Únicamente están subordinados a la ley
en el ejercicio de sus funciones y en alguna medida al mismo Concejo Municipal, en lo que atañe al
cumplimiento de los planes, metas y objetivos, la aplicación de los reglamentos
y normas internas y la ejecución del presupuesto, facultades que emanan todas
del Concejo como manifestación de su propia autonomía, según artículo 17 del
tantas veces mencionado Código Municipal. (En ese sentido, véase Sentencia de
la Sala Segunda de la Corte Suprema de Justicia No. 579 de 10:00 horas de 21 de
abril de 2010)...”[12]
De lo expuesto se sigue sin mayor dificultad que el adecuado
funcionamiento del ente territorial demanda una comunicación directa y fluida
entre el Alcalde y el Concejo.
Empero, no puede
perderse de vista que de conformidad con el ordinal 17 del Código Municipal,
puntualmente el inciso d), una de las funciones primordiales del Alcalde es “…Sancionar y promulgar las resoluciones y los
acuerdos aprobados por el Concejo Municipal y ejercer el veto, conforme a este
código…”.
Por lo que, si
bien es cierto, la relación Concejo Municipal- Alcalde no es de subordinación
y, por ende, el primero no puede darle órdenes al segundo, lo es también que,
por imperio de ley, el Alcalde debe ejecutar los acuerdos tomados por el cuerpo
colegiado, ejerciendo su derecho al veto en caso de estimarlo necesario.
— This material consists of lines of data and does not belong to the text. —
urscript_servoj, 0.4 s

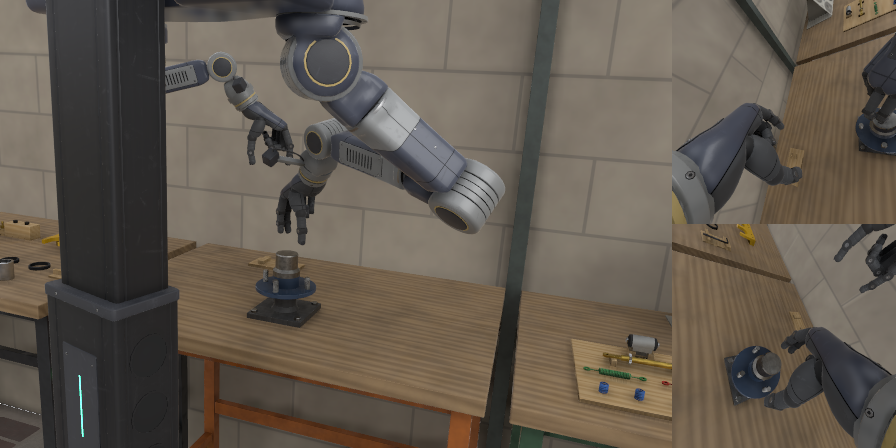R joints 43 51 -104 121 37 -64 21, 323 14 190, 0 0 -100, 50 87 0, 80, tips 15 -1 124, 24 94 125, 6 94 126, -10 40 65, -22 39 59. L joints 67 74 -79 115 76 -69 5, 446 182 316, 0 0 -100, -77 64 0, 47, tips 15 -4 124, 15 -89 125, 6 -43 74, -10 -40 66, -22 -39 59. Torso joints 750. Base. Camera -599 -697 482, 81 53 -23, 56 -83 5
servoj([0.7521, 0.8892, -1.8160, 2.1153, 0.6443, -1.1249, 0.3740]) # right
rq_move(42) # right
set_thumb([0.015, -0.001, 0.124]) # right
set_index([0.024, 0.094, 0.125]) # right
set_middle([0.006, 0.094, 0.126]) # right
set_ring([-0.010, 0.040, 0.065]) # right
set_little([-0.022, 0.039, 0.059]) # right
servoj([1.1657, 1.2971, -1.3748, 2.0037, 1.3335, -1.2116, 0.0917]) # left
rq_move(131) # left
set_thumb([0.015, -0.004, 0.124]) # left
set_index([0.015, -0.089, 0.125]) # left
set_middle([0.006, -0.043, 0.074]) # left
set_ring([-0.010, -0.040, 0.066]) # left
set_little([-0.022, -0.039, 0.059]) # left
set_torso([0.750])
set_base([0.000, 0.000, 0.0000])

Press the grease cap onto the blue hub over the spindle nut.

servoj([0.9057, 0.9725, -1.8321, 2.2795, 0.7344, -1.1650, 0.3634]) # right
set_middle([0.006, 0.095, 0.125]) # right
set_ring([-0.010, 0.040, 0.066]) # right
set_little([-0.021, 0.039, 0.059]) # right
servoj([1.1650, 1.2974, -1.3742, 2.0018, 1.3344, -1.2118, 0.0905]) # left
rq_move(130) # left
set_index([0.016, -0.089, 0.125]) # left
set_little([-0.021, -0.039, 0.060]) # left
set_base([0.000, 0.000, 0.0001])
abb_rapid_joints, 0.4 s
Empero, no es dable pensar que puede negarse a cumplir con tal deber –ejecutar los acuerdos-, alegando que no
existe la tan mencionada subordinación.
VII.- SOBRE LAS SUPLENCIAS DEL
ALCALDE MUNICIPAL
El tema sometido a
escrutinio, se direcciona, puntualmente, a determinar si “…puede el Alcalde Titular
enviar al Vicealcalde a sustituirlo en las sesiones municipales. Por lo
que, conviene traer a colación lo que la Procuraduría ha sostenido respecto del
tema en análisis:
“…De las
consideraciones realizadas en torno al citado proyecto se desprende que, por
medio de la figura del vicealcalde, se buscaba crear un vínculo real entre
éste y la municipalidad, de manera que se dejara de lado el desconocimiento
que existía por parte de algunos alcaldes suplentes sobre el quehacer institucional.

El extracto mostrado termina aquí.